What result do you get? True or False?

And now you know the answer, without having to ask.


> For example char 'a' has the value of '65' for all of those character
> sets? Is hat what you mean?

You can answer that question yourself.

c = 'a'
for encoding in ('utf-8', 'latin-1', 'ISO-8859-7', 'ascii'):
    print(c.encode(encoding))


By the way, I believe that Python has made a strategic mistake in the way 
that bytes are printed. I think it leads to more confusion, not less. 
Better would be something like this:

c = 'a'
for encoding in ('utf-8', 'latin-1', 'ISO-8859-7', 'ascii'):
    print(hex(c.encode(encoding)[0]))


For historical reasons, most (but not all) charsets are supersets of 
ASCII. That is, the first 128 characters in the charset are the same as 
the 128 characters in ASCII.


> s = 'a'  (This is unicode right?  Why when we assign a string to a
> variable that string's type is always unicode 

Strings in Python 3 are Unicode strings. That's just the way Python 
works. Unicode was chosen because Unicode includes over a million 
different characters (well, potentially over a million, most of them are 
currently unused), and is a strict superset of *all* common legacy 
codepages from the old DOS and Windows 95 days.


> and does not automatically
> become utf-8 which includes all available world-wide characters? Unicode
> is something different that a character set? )

Unicode is a character set. It is an enormous set of over one million 
characters (technically "code point", but don't worry about the 
difference right now) which can be collected in strings.

UTF-8 is an encoding that goes from a string using the Unicode character 
set into bytes, and back again. Sometimes, people are lazy and say 
"UTF-8" when they mean "Unicode", or visa versa. 

UTF-16 and UTF-32 are two different encodings for the same purpose, but 
for various technical reasons UTF-8 is better for files.

'λ' is a character which exists in some charsets but not others. It is 
not in the ASCII charset, nor is it in Latin-1, nor Big-5. It is in the 
ISO-8859-7 charset, and of course it is in Unicode.

In ISO-8859-7, the character 'λ' is stored as byte 0xEB (decimal 235), 
just as the character 'a' is stored as byte 0x61 (decimal 97).

In UTF-8, the character λ is stored as two bytes 0xCE 0xBB.

In UTF-16 (big-endian), the character λ is stored as two bytes 0x03 0xBB.
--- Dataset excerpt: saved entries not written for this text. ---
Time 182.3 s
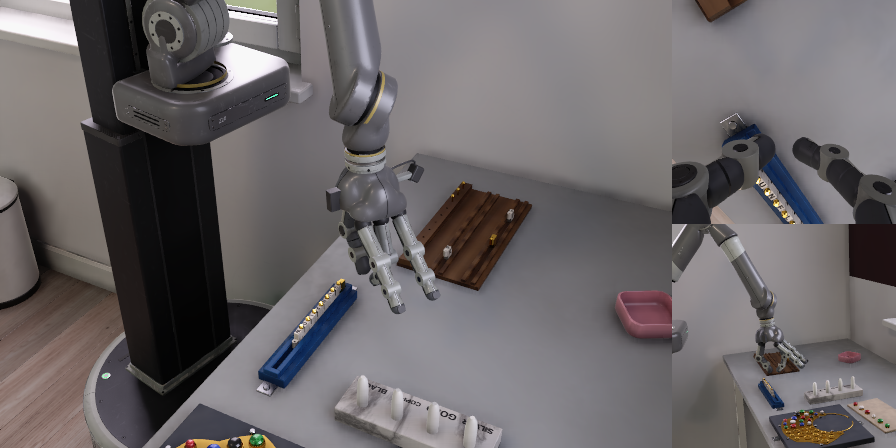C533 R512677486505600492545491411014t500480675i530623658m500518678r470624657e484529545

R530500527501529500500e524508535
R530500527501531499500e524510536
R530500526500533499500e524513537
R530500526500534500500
In UTF-32 (big-endian), the character λ is stored as four bytes 0x00 0x00 
0x03 0xBB.

That's four different ways of "spelling" the same character as bytes, 
just as "three", "trois", "drei", "τρία", "três" are all different ways 
of spelling the same number 3.


> utf8_byte = s.encode('utf-8')
> 
> Now if we are to decode this back to utf8 we will receive the char 'a'.
> I beleive same thing will happen with latin, greek, ascii isos. Correct?

Why don't you try it for yourself and see?
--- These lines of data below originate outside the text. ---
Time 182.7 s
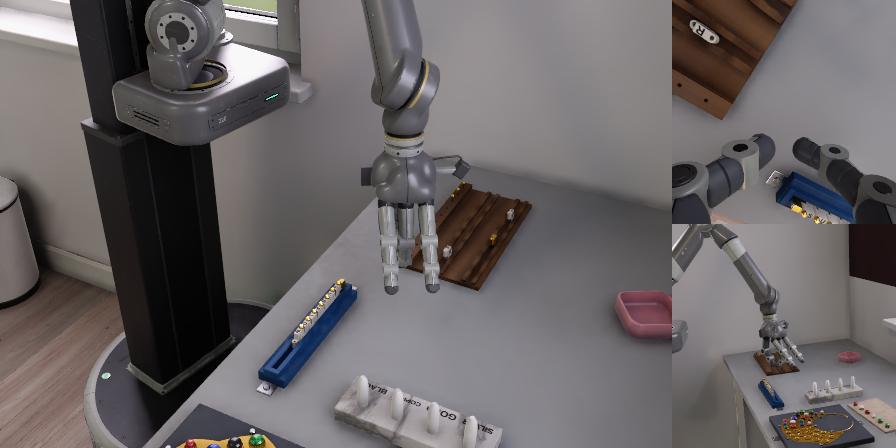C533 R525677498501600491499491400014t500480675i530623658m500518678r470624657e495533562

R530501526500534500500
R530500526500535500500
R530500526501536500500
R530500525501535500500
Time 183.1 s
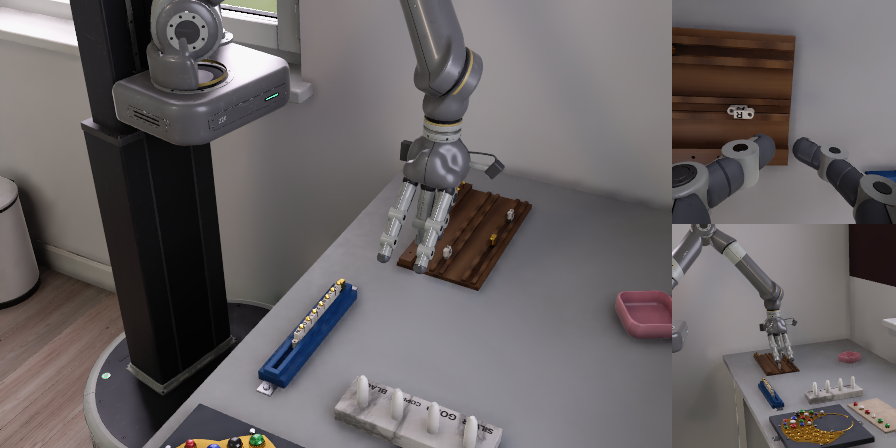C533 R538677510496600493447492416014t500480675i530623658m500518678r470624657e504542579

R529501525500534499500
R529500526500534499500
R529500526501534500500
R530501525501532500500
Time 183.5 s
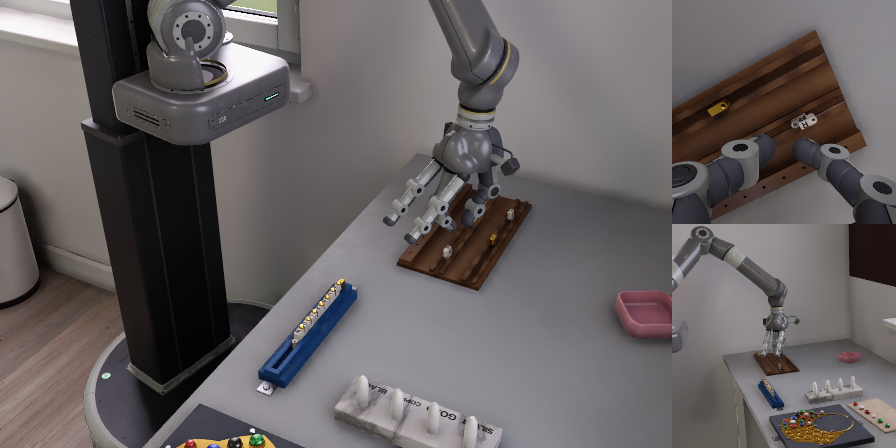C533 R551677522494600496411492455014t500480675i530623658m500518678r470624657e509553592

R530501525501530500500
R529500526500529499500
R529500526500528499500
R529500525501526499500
> The characters that will not decode correctly are those that their
> codepoints are greater that > 127 ?

Maybe, maybe not. It depends on which codepoint, and which encodings. 
Some encodings use the same bytes for the same characters. Some encodings 
use different bytes. It all depends on the encoding, just like American 
and English both spell 3 "three", while French spells it "trois".


> for example if s = 'α' (greek character equivalent to english 'a')

In Latin-1, 'α' does not exist:

py> 'α'.encode('latin-1')
Traceback (most recent call last):
  File "<stdin>", line 1, in <module>
UnicodeEncodeError: 'latin-1' codec can't encode character '\u03b1' in 
position 0: ordinal not in range(256)


In the old Windows Greek charset, ISO-8859-7, 'α' is stored as byte 0xE1:

py> 'α'.encode('ISO-8859-7')
b'\xe1'


But in the old Windows *Russian* charset, ISO-8859-5, the byte 0xE1 means 
a completely different character, CYRILLIC SMALL LETTER ES:

py> b'\xE1'.decode('ISO-8859-5')
'с'

(don't be fooled that this looks like the English c, it is not the same).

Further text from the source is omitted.